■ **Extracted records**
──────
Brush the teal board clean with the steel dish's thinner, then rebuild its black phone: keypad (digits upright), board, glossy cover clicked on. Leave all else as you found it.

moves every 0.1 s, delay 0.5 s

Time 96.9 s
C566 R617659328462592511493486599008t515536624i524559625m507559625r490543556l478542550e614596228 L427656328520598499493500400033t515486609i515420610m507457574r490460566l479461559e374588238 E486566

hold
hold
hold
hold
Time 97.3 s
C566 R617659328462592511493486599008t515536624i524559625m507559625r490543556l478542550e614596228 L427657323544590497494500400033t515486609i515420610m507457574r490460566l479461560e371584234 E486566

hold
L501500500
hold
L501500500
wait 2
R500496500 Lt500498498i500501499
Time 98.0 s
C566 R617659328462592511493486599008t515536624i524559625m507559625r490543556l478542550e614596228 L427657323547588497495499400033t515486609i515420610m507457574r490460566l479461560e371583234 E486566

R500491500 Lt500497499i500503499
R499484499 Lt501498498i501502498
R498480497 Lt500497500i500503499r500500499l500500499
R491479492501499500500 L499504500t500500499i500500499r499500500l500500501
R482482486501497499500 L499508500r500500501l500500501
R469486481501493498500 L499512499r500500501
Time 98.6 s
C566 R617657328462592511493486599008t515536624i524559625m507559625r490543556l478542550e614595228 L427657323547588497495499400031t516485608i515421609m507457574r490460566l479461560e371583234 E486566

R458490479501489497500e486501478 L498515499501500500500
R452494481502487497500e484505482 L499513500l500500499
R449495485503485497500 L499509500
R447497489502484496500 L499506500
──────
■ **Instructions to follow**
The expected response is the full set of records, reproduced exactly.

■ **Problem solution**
Brush the teal board clean with the steel dish's thinner, then rebuild its black phone: keypad (digits upright), board, glossy cover clicked on. Leave all else as you found it.

moves every 0.1 s, delay 0.5 s

Time 96.9 s
C566 R617659328462592511493486599008t515536624i524559625m507559625r490543556l478542550e614596228 L427656328520598499493500400033t515486609i515420610m507457574r490460566l479461559e374588238 E486566

hold
hold
hold
hold
Time 97.3 s
C566 R617659328462592511493486599008t515536624i524559625m507559625r490543556l478542550e614596228 L427657323544590497494500400033t515486609i515420610m507457574r490460566l479461560e371584234 E486566

hold
L501500500
hold
L501500500
wait 2
R500496500 Lt500498498i500501499
Time 98.0 s
C566 R617659328462592511493486599008t515536624i524559625m507559625r490543556l478542550e614596228 L427657323547588497495499400033t515486609i515420610m507457574r490460566l479461560e371583234 E486566

R500491500 Lt500497499i500503499
R499484499 Lt501498498i501502498
R498480497 Lt500497500i500503499r500500499l500500499
R491479492501499500500 L499504500t500500499i500500499r499500500l500500501
R482482486501497499500 L499508500r500500501l500500501
R469486481501493498500 L499512499r500500501
Time 98.6 s
C566 R617657328462592511493486599008t515536624i524559625m507559625r490543556l478542550e614595228 L427657323547588497495499400031t516485608i515421609m507457574r490460566l479461560e371583234 E486566

R458490479501489497500e486501478 L498515499501500500500
R452494481502487497500e484505482 L499513500l500500499
R449495485503485497500 L499509500
R447497489502484496500 L499506500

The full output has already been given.